16 17 septembre 2021
Maison interuniversitaire des sciences de l'homme – Alsace (MISHA)

Dans le débat public et politique français sur l’accueil des demandeurs d’asile, l’Allemagne fait figure de modèle à suivre pour la France, en particulier depuis la « crise de l’accueil » de 2015. On remarque aussi que les dernières réformes en la matière s’inspirent directement du « système allemand », par exemple en renforçant la possibilité de répartir les demandeurs d’asile de manière directive à travers le territoire. Cependant, cet intérêt pour les politiques d’accueil du pays voisin n’est pas symétrique : malgré le fait que le débat public allemand fasse une large place à une présumée nécessité d’uniformiser ces politiques au niveau européen, la France est évoquée quasi exclusivement à partir d’images marquantes que sont les camps de réfugiés à Paris ou Calais, sans que le système d’accueil fasse quant à lui l’objet de discussions.

Sur le plan scientifique, la comparaison franco-allemande sur le lien de ces deux Etats à l’immigration a une longue tradition en sciences sociales et humaines. En témoignent les grands débats sur les spécificités des citoyennetés allemandes et françaises, ou encore des discussions ayant trait à « l’intégration », entendue comme des modèles nationaux à comparer. Pour autant, et malgré cette tradition, des travaux comparatifs sur les politiques d’accueil et la situation des demandeurs d’asile en France et en Allemagne restent encore très rares.
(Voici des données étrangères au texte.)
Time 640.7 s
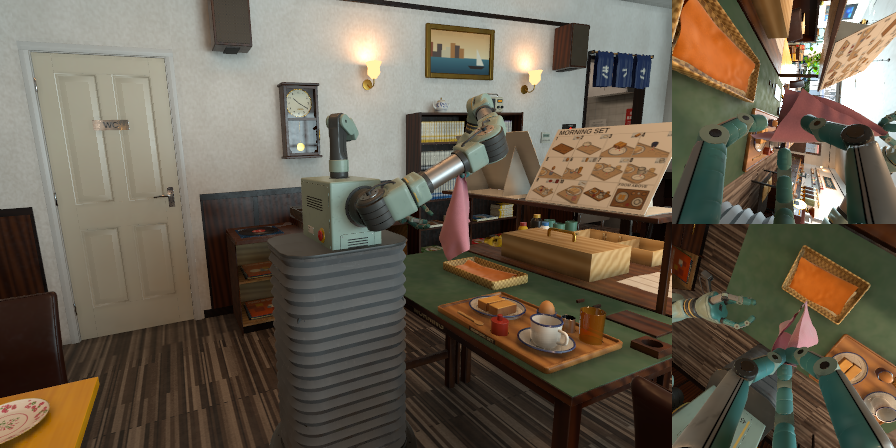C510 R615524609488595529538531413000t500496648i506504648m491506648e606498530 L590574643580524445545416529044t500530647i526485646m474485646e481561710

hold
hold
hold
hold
Les recherches sur les politiques d’accueil se concentrent souvent sur un seul pays. Il en va de même pour les recherches qui étudient l’expérience quotidienne des demandeurs d’asile et des acteurs bénévoles et professionnels qui les entourent : qu’elles insistent, à titre d’exemple, sur le quotidien des demandeurs d’asile et des réfugiés en Allemagne dans un contexte de politiques nationales restrictives ; sur la « désintégration organisée » produite par le système d’accueil allemand ; ou sur l’attente des demandeurs d’asile en France, elles n’ouvrent pas de perspectives comparatives.
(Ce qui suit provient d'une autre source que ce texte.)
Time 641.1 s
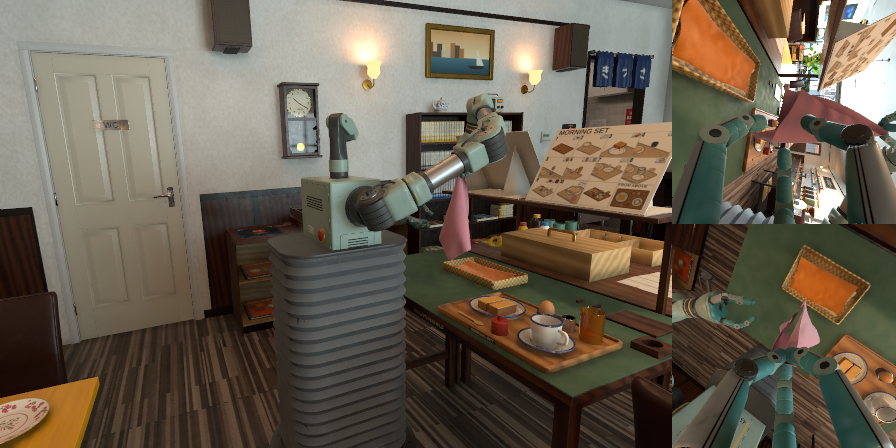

Cette quasi-absence de travaux comparatifs – la thèse de Johanna Probst (2012) sur les manières d’instruire l’asile des deux côtés de la frontière fait figure d’exception dans ce domaine – est d’autant plus surprenante que les politiques d’accueil françaises et allemandes portent jusqu’à aujourd’hui les traces d’une constitution historique assez antagoniste, qui façonne de manière évidente les expériences des différents acteurs. Le système allemand de répartition des demandeurs d’asile, très restrictif par rapport à la France, et un lien plus fort entre asile et intégration – le BAMF s’occupant des deux aspects – sont deux exemples paradigmatiques de l’influence de cette histoire dans le quotidien de ce que l’on pourrait appeler la « sphère de l’asile ».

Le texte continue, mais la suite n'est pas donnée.